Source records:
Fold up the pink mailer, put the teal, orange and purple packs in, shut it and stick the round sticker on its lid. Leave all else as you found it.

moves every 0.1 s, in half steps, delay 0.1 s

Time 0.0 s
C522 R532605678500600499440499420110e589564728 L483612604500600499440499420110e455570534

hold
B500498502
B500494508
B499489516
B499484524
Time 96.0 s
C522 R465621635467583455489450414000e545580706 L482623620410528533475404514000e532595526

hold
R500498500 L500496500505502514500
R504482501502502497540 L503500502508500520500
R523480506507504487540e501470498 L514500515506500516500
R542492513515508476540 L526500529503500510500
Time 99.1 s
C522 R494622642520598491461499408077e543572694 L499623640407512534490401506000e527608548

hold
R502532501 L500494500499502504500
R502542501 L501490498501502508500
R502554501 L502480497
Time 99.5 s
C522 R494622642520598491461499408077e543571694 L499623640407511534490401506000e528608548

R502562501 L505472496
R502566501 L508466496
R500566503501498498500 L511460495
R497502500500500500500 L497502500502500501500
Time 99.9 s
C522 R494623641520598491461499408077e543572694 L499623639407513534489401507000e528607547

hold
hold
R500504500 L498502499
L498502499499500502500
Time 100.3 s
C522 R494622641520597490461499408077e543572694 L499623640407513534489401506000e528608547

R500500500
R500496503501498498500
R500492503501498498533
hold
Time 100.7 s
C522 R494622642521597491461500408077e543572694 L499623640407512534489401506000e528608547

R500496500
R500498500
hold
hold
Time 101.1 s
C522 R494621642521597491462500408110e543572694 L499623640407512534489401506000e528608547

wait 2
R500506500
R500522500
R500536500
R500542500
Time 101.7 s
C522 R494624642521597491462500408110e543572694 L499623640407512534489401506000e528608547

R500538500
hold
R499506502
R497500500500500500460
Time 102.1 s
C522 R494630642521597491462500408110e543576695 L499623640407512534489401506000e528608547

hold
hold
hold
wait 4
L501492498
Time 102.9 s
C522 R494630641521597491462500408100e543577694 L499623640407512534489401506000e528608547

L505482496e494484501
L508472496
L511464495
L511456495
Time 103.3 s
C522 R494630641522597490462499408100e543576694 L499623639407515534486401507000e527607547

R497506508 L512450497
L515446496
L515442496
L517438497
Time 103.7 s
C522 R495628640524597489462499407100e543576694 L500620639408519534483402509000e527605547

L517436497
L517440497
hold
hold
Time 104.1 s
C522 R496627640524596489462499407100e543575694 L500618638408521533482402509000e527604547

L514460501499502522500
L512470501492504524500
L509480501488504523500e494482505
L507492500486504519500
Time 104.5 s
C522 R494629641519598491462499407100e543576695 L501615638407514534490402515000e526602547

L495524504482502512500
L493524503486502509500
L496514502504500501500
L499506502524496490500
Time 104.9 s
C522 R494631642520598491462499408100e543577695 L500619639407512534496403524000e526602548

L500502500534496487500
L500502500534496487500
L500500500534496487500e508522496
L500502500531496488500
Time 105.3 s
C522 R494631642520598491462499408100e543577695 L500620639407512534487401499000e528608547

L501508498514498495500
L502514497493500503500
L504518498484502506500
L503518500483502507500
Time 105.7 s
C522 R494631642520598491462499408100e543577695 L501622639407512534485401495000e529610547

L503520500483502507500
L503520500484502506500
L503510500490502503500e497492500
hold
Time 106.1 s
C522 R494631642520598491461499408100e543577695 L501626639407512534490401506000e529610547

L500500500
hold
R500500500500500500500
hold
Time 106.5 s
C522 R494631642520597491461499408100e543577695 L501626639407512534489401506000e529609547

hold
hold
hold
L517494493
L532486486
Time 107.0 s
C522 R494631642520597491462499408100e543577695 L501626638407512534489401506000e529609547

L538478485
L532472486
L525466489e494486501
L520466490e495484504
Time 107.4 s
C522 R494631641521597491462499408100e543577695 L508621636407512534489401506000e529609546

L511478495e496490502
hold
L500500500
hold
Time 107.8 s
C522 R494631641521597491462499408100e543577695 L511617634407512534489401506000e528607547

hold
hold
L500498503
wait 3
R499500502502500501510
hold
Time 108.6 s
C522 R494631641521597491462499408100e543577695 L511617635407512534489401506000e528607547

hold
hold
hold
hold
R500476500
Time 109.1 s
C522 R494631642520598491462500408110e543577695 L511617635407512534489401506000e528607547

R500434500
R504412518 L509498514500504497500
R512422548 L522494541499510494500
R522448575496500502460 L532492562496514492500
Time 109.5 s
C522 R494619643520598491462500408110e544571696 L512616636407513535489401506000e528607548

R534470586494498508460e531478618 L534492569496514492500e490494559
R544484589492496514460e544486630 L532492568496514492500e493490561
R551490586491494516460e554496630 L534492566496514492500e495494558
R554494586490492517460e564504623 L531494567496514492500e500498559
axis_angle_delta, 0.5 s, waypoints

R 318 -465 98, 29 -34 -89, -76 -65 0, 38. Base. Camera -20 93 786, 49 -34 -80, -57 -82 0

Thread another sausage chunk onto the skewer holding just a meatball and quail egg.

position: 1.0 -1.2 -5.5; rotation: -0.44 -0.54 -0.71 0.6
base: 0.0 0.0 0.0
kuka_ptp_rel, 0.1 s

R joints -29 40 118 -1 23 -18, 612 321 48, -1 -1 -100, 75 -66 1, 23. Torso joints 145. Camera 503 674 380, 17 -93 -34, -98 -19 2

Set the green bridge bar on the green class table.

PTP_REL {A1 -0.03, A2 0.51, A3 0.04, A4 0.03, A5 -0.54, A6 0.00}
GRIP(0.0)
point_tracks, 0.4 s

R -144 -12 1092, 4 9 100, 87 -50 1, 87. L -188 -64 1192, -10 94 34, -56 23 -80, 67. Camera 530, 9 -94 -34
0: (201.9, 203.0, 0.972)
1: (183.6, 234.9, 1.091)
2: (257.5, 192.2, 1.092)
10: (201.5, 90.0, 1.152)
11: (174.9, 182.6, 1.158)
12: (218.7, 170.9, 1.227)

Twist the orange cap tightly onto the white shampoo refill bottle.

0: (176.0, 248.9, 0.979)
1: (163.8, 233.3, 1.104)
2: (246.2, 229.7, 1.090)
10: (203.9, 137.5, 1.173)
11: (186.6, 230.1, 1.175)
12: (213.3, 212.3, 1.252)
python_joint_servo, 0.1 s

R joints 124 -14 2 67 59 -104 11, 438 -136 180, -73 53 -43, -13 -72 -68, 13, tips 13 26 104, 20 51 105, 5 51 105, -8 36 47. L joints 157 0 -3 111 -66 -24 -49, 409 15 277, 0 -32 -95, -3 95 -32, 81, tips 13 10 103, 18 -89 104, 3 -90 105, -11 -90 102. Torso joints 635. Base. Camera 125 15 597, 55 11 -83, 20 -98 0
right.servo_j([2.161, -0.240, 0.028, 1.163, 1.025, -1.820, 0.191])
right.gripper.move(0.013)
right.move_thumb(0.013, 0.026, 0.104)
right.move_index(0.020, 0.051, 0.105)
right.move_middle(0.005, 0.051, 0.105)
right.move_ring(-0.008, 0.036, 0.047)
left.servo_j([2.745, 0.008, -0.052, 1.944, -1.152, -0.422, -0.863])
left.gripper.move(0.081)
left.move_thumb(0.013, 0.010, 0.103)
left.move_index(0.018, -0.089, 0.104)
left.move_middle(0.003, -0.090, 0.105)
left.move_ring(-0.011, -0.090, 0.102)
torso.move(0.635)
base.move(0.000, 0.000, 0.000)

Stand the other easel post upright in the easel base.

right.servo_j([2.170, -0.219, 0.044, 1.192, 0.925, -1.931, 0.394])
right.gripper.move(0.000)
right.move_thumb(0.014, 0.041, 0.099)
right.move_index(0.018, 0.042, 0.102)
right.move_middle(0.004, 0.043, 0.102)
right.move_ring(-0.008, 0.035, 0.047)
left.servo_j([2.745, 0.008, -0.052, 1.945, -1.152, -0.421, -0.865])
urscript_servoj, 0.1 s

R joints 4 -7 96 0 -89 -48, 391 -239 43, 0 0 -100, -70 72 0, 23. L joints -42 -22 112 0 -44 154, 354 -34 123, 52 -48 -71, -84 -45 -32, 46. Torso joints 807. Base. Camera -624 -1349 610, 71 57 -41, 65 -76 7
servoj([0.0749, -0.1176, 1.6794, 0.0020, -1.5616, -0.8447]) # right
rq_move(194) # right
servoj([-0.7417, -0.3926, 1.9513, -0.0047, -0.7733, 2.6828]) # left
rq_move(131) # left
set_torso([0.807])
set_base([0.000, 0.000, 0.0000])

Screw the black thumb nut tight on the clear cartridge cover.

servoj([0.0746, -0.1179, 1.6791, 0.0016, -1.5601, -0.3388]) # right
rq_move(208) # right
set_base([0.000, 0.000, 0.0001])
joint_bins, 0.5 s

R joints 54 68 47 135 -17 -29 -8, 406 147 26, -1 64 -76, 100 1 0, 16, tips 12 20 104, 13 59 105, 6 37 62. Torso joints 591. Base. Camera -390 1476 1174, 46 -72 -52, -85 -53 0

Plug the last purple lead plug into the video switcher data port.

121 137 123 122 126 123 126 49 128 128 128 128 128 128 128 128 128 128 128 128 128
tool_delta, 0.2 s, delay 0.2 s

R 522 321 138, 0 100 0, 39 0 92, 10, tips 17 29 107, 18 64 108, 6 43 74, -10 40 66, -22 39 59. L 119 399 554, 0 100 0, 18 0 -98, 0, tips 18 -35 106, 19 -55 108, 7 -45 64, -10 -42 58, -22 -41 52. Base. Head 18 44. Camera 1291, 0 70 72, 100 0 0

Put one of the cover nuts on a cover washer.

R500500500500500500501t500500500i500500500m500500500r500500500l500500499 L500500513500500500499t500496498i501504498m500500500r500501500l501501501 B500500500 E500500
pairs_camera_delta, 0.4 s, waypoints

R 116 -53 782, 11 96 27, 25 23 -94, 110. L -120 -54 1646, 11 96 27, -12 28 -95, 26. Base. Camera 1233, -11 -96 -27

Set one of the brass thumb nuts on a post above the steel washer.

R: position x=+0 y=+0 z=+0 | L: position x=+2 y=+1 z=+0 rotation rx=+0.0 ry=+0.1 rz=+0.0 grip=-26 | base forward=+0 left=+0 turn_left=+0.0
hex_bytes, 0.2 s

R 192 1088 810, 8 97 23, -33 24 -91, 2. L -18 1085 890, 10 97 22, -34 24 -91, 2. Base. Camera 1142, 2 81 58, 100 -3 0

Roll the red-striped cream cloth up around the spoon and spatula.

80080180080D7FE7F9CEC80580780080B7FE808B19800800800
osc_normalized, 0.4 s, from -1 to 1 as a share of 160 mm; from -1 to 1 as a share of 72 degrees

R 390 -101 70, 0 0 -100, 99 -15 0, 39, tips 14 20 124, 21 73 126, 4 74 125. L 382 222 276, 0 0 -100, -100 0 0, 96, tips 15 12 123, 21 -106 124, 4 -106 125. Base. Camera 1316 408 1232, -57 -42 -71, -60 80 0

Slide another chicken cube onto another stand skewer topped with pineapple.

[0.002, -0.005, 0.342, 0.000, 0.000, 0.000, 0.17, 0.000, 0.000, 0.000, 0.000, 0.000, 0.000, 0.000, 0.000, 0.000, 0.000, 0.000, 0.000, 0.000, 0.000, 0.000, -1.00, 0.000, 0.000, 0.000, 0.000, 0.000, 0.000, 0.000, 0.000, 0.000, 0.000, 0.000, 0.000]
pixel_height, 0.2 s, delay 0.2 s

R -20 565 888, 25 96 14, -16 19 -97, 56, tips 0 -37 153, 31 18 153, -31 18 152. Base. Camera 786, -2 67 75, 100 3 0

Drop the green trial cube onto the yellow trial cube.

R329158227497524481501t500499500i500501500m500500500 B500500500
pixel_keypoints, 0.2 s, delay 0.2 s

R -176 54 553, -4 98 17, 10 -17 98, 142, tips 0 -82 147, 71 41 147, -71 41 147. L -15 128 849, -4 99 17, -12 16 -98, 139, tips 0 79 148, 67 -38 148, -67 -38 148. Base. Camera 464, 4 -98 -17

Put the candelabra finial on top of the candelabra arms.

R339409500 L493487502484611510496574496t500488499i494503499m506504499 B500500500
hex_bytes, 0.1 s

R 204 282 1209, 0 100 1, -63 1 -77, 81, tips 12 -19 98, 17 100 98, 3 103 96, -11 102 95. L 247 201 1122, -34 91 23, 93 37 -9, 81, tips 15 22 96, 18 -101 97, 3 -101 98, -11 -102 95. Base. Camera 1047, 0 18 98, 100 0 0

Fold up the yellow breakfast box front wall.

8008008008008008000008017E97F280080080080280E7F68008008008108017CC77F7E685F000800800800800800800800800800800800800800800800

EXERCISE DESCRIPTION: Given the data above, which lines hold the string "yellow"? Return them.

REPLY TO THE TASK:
Drop the green trial cube onto the yellow trial cube.
Fold up the yellow breakfast box front wall.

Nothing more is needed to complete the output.